By Rai Sengupta:
I am a daughter of the land that worships Lakshmi, the goddess of wealth with her seductive tinkling of gold coins. Lakshmi, the one who heralds prosperity. You beseech her to bring you good fortune, good profits, good yield. You invite her, time and again, to grace your home with her golden footprints. Yet you did think twice before abandoning me, your new-born child in the gutter, amidst rotten apples, soiled sanitary napkins and broken car parts.

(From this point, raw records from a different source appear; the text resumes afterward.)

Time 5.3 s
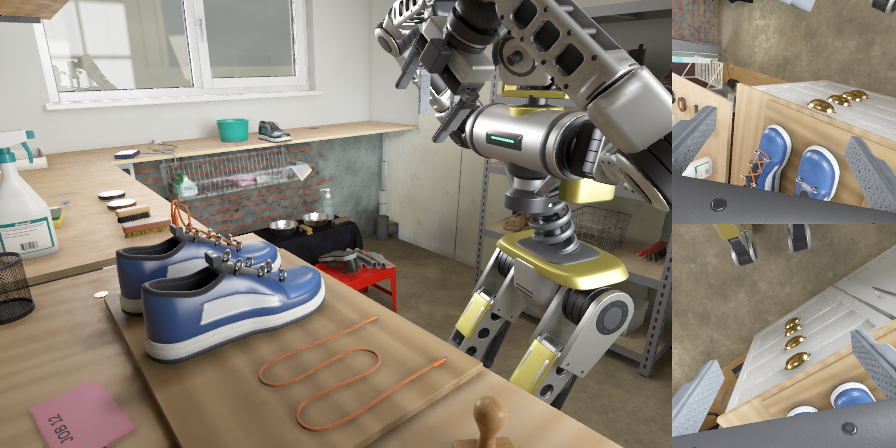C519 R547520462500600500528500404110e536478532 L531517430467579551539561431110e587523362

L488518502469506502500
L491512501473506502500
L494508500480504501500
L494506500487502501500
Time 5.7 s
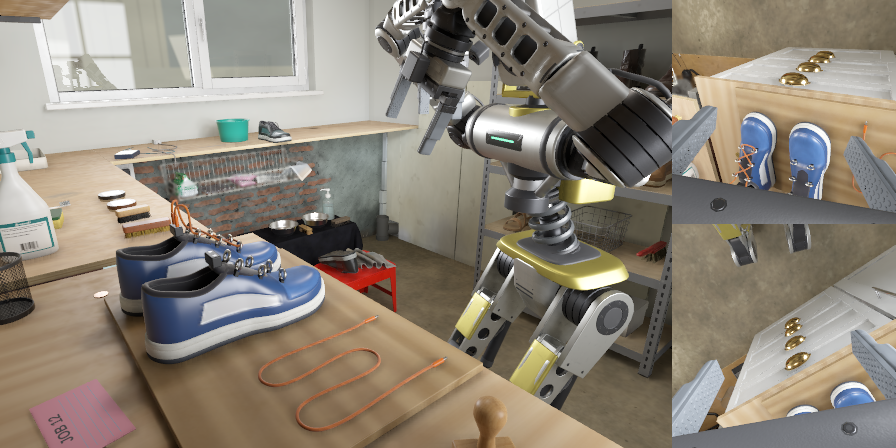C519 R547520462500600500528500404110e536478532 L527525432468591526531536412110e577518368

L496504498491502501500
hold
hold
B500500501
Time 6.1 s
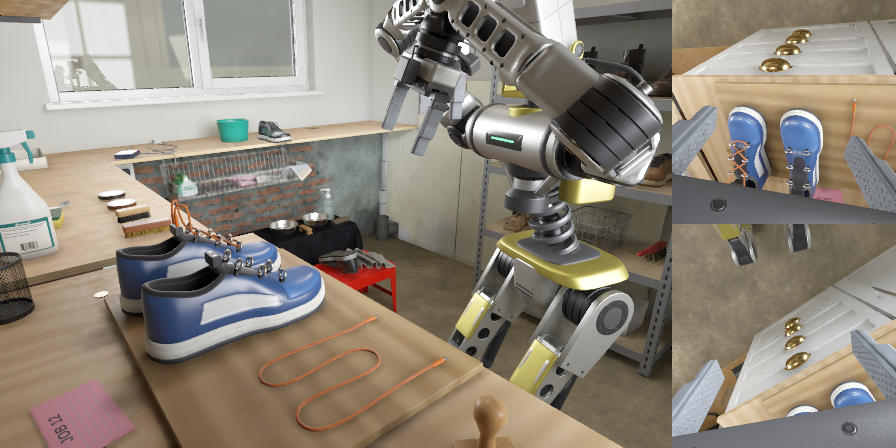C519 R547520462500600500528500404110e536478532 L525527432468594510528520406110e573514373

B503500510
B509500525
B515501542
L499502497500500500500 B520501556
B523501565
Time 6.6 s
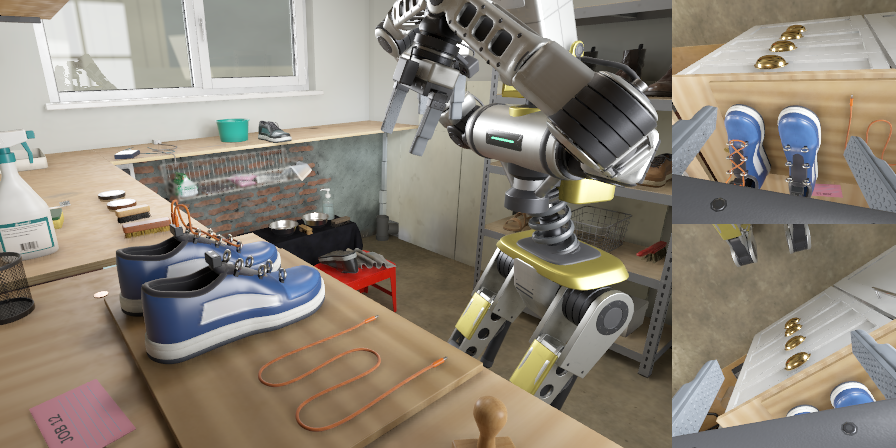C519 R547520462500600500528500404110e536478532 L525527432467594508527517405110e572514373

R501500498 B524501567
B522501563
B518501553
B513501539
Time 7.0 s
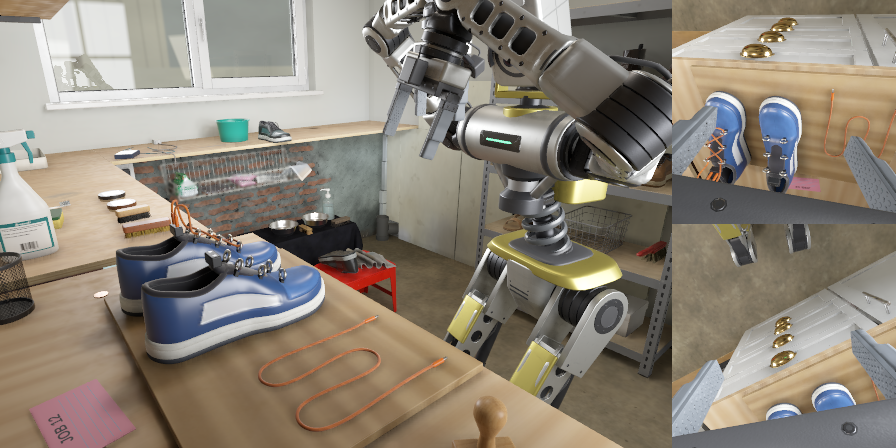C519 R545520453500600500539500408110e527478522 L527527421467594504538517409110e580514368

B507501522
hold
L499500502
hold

Yesterday’s child amidst yesterday’s newspapers. Oh Baba, how could you ignore my plaintive wails, my tiny voice screaming to draw you back to me before the sewage gradually choked me?
I am a girl, born in a country that worships Saraswati, the goddess of wisdom; the erudite celestial being with her vast repository of knowledge, and her mastery over all learning. You chant her name before examinations, you remember her before the results are declared, you extol her virtues around the time your sons are to become engineers. Yet you keep me, a girl of fourteen, away from the world of letters and numbers. I remain in the kitchen, cooking the sabzi for the evening’s meal, the smoke from the stove filling my eyes, sweat dripping between my thighs. I strain my ears, peeping through the partition between the kitchen and the bedroom, listening to the tutor teach Bhaiya the basics of calculus. Every night, I struggle to recall all that I had grasped today, through the hole in the partition. It is like holding on to a fleeting dream: the concepts remain hazy and gradually sleep takes over.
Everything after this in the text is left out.